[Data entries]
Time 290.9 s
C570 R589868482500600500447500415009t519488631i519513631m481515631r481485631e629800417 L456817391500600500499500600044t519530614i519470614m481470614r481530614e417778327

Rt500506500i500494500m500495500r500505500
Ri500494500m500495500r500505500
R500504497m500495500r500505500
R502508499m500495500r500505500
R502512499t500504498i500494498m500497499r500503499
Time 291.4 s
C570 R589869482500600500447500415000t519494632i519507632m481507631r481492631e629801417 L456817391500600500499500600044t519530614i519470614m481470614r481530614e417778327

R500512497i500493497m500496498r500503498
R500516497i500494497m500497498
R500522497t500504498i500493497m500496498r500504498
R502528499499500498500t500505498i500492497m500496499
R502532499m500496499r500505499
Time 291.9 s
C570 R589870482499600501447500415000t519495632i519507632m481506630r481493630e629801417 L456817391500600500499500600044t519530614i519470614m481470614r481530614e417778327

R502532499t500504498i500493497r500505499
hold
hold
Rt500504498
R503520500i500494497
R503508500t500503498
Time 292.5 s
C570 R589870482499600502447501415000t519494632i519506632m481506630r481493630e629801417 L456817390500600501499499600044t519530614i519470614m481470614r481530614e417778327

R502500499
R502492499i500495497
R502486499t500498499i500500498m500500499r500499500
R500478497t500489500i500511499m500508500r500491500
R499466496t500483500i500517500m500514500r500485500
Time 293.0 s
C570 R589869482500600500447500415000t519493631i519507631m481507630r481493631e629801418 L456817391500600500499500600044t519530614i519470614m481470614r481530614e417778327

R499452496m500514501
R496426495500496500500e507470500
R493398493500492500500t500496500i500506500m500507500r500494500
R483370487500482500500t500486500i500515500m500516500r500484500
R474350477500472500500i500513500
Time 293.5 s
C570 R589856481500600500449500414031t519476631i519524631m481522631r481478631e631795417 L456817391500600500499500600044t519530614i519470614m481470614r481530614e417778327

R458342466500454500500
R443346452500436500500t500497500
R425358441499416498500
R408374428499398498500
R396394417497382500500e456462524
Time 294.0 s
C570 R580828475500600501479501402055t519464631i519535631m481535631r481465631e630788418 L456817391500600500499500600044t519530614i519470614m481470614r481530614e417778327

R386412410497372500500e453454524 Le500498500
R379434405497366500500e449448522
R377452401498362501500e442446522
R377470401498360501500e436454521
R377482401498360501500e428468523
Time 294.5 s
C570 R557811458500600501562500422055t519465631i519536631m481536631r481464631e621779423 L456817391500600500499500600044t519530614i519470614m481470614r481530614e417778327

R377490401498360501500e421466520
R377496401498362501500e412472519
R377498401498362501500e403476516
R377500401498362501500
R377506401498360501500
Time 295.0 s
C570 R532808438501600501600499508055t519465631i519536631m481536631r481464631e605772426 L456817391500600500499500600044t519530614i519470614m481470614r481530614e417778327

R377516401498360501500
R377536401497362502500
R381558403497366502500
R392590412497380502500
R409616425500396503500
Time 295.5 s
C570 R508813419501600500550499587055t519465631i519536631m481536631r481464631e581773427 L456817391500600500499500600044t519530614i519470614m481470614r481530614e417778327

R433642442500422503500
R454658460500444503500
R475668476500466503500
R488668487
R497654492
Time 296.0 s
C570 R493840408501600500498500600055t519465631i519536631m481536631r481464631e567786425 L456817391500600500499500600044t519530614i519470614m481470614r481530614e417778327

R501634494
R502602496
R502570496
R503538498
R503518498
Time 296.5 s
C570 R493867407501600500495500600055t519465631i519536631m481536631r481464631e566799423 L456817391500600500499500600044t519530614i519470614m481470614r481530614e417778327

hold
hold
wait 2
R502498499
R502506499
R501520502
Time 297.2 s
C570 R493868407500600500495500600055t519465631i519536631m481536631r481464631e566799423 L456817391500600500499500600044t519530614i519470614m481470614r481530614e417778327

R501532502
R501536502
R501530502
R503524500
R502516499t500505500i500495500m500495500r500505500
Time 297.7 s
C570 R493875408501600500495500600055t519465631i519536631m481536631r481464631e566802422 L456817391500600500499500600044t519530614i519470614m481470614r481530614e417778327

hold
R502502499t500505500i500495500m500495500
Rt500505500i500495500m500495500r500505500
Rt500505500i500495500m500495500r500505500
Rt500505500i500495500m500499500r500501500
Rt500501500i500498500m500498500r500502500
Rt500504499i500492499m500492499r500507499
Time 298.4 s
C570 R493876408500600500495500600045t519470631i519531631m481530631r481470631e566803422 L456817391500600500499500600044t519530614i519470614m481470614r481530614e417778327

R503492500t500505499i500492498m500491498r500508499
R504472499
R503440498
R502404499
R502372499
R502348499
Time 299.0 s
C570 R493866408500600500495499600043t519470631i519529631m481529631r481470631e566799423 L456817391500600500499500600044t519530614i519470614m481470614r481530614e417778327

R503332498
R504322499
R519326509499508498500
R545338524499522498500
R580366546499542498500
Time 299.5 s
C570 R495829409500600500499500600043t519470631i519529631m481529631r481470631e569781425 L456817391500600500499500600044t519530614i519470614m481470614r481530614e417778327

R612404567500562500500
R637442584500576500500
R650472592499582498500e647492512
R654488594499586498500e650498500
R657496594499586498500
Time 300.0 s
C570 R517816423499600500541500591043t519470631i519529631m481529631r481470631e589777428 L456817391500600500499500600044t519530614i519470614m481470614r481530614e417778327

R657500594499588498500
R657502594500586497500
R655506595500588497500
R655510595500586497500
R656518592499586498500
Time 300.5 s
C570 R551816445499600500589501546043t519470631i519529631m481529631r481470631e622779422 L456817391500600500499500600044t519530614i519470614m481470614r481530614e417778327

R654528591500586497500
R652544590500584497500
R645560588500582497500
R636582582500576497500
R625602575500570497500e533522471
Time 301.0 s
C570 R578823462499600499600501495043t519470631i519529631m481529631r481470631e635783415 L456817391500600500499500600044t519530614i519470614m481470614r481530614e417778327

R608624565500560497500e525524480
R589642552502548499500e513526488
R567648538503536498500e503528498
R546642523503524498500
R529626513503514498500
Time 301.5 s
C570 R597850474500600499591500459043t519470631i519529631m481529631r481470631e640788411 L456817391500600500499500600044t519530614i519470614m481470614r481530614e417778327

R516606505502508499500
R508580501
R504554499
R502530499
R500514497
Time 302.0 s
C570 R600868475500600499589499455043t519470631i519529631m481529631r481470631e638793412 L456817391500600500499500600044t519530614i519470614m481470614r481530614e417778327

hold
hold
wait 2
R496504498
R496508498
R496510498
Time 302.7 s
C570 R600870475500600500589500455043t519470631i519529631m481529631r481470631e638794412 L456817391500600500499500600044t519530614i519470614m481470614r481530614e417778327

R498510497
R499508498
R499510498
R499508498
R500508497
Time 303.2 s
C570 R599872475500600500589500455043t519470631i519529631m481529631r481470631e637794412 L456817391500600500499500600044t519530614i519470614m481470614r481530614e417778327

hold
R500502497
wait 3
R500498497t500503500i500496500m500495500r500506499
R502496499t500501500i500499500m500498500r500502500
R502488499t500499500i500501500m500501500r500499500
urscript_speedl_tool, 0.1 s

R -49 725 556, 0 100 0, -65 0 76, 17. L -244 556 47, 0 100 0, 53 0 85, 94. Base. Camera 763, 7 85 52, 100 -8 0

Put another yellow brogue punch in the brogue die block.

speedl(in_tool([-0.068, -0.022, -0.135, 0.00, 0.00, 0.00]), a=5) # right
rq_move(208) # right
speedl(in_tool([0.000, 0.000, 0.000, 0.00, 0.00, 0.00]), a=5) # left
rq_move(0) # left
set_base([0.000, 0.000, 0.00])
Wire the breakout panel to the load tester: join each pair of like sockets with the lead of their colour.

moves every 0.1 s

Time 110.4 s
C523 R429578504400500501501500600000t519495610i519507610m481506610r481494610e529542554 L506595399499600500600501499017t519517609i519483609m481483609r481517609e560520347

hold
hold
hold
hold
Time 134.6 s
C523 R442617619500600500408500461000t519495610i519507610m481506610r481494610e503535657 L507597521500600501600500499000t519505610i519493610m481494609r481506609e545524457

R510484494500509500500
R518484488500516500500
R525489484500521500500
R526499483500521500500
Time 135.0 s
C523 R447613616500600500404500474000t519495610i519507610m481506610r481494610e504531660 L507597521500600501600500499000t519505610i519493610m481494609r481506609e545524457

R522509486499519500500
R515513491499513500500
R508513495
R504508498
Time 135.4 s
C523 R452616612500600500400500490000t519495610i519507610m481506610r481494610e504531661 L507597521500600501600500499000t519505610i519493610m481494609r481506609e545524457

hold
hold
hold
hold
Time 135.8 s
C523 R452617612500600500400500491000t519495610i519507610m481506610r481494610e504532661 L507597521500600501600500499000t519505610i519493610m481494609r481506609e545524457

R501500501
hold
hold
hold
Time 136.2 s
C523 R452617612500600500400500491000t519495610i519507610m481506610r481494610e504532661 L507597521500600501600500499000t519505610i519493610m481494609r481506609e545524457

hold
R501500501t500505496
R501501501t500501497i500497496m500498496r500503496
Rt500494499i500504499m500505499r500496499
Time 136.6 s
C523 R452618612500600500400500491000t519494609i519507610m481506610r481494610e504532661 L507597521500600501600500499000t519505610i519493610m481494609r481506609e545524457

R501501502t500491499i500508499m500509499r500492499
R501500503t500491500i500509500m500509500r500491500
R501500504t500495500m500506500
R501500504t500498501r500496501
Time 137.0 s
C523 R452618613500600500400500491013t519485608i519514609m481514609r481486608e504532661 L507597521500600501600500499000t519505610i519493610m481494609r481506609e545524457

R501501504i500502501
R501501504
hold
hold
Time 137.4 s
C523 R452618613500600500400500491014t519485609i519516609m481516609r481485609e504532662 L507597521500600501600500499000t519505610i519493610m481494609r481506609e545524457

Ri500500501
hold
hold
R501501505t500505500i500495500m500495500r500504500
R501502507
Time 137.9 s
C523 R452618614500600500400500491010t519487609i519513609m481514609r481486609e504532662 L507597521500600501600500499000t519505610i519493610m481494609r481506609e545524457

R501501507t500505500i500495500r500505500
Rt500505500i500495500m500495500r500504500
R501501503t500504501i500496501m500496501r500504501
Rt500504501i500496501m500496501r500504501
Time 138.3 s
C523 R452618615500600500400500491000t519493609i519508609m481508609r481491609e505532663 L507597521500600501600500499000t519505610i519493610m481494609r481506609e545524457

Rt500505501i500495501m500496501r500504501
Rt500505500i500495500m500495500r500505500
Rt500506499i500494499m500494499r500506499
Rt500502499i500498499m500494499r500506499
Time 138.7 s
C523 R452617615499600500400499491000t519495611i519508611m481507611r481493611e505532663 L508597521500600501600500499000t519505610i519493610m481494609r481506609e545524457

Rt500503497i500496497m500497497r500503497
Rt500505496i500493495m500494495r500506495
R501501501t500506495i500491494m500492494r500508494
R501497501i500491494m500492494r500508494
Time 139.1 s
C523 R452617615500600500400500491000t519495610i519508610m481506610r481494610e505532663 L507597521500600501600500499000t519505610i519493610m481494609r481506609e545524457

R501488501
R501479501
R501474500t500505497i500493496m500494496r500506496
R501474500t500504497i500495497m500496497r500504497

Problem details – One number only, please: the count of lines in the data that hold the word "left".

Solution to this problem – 2